Desafios da igreja no Século 21

Desafios da igreja no Século 21A igreja do presente século se depara com muitos desafios, os quais não podem ser ignorados, pelo contrário, devem ser enfrentados. Conforme a própria Bíblia preconiza, a iniquidade aumenta a cada dia e o amor consequentemente se esfria (Mateus 24.12). Se isso já foi problema no passado, hoje se trata de epidemia dos tempos modernos. Essa frieza espiritual na pós-modernidade, nem sempre se traduz como no passado, com um abandono radical da fé, mas se manifesta com um galopante relativismo, onde se adapta uma espécie de vale-tudo dentro do evangelho.

O que antes era pecado, agora não é mais tão pecado assim, ao mesmo tempo em que as práticas profanas vão se infiltrando em nossas lides litúrgicas e eclesiásticas de maneira sutil. Isso é lastimável, mas um desafio que tem de ser enfrentado.

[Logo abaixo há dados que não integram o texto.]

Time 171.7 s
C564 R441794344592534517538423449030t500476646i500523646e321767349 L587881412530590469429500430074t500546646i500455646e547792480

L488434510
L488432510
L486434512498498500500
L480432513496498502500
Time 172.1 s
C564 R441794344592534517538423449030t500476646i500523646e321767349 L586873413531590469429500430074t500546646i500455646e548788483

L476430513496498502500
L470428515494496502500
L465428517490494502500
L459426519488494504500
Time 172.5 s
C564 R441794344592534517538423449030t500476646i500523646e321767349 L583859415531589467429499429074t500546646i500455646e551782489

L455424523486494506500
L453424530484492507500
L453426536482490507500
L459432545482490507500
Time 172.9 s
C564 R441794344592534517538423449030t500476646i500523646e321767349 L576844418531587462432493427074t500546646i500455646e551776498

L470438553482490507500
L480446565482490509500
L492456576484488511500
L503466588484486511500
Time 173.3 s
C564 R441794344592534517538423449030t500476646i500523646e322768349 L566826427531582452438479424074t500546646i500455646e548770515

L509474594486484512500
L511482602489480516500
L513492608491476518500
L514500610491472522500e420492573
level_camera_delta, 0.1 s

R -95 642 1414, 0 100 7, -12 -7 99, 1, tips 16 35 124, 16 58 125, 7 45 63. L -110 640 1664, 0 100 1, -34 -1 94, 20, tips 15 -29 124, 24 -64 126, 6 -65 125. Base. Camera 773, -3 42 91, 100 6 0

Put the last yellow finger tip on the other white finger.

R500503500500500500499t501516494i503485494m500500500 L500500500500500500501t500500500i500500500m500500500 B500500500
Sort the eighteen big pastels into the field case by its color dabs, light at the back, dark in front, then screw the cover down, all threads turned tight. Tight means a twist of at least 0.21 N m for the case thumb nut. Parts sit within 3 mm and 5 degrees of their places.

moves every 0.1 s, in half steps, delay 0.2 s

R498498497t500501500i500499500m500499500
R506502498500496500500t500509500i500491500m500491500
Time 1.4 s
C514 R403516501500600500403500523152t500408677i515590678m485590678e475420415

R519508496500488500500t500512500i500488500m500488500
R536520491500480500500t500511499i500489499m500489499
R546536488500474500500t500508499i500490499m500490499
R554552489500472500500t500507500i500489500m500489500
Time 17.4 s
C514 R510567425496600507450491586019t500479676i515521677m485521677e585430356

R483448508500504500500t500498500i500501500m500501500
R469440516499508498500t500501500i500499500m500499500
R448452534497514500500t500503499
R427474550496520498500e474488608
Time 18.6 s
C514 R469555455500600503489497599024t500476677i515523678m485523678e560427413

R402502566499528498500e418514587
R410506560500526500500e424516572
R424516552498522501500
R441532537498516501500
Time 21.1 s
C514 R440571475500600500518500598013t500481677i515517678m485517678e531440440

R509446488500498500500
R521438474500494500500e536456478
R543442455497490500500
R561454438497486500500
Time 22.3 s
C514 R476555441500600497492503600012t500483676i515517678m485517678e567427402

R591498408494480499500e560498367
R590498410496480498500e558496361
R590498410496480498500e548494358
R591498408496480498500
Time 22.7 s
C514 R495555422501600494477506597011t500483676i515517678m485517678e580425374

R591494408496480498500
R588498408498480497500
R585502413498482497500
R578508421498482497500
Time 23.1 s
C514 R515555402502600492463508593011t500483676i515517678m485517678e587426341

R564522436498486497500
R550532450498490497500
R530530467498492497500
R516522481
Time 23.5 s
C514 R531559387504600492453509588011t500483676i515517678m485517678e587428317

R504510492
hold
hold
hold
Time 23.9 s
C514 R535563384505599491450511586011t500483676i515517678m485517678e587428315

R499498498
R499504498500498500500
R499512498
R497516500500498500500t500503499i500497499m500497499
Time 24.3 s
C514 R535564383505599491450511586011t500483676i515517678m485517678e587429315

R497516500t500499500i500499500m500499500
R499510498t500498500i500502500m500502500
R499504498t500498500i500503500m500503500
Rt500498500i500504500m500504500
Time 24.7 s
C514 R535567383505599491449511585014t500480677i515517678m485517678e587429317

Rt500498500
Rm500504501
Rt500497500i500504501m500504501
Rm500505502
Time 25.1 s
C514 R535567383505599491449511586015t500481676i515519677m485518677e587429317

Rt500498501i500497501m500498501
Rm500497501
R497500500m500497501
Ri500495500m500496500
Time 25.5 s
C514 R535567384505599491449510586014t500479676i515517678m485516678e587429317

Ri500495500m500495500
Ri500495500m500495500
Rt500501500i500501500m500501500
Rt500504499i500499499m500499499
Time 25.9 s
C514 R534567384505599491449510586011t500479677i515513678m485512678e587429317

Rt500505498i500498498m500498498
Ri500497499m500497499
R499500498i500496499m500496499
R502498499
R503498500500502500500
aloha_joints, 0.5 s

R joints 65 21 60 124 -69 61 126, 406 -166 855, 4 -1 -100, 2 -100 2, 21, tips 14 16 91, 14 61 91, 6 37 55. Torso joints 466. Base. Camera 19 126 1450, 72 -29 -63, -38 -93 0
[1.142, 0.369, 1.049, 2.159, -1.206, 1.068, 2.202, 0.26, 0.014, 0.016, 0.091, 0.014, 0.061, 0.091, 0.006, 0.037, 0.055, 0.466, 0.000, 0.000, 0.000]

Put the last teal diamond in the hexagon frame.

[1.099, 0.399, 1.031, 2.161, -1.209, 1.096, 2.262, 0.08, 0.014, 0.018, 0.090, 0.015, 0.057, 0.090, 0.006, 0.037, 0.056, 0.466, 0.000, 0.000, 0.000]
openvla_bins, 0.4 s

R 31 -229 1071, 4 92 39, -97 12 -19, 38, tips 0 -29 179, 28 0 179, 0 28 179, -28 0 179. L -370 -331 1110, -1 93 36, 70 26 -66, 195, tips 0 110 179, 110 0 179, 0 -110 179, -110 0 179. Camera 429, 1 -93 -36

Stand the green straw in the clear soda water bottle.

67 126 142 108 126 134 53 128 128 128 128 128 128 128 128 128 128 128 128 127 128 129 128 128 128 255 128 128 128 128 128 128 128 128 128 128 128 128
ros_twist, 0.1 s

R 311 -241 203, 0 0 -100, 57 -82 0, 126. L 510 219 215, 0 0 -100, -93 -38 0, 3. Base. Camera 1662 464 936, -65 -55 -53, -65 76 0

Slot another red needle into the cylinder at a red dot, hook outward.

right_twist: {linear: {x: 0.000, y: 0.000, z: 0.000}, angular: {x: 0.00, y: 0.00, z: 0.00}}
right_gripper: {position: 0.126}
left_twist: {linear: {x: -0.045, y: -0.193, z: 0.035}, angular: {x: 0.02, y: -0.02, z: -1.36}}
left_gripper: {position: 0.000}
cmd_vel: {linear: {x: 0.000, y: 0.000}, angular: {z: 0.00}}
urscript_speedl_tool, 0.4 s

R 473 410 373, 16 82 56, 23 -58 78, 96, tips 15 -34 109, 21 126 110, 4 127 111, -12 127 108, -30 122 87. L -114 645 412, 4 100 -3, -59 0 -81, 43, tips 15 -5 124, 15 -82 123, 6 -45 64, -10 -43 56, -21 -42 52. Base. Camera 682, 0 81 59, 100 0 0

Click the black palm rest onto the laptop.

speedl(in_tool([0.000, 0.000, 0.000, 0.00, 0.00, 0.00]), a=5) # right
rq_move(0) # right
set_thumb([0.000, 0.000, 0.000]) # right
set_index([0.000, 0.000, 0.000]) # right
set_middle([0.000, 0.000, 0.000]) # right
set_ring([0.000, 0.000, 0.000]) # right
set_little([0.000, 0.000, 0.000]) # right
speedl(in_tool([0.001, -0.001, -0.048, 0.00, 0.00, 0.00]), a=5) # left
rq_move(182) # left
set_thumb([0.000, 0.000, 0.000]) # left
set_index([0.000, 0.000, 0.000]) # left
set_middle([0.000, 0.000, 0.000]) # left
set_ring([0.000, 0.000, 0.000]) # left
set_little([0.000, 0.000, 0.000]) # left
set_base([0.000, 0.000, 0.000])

No passado, quando numericamente pequenos, éramos desprezados e relegados a segundo plano, mas tínhamos a marca do protestantismo contra o pecado, do santo, do transcendental e do eterno. Agora quando crescemos, aparecemos como um mercado consumidor. Por esse motivo o mundo já não nos considera como esterco da sociedade, mas como uma fatia de mercado a ser conquistada. Isso é perigoso, afinal, não podemos nos engodar com essa falsa aparência de amizade e aceitação por parte do mundo, pois esse jaz no maligno, e essa realidade não mudará. É preciso vigilância!

Os órgãos de imprensa, que antes se constituíam nossos algozes, agora acenam com afagos e ainda disputam nossa audiência utilizando-se dos nossos adoradores, e ou como eles mesmos costumam denominar, nossos “artistas gospel”. Isso é um tremendo desafio e ao mesmo tempo um teste de discernimento espiritual. Não podemos nos iludir.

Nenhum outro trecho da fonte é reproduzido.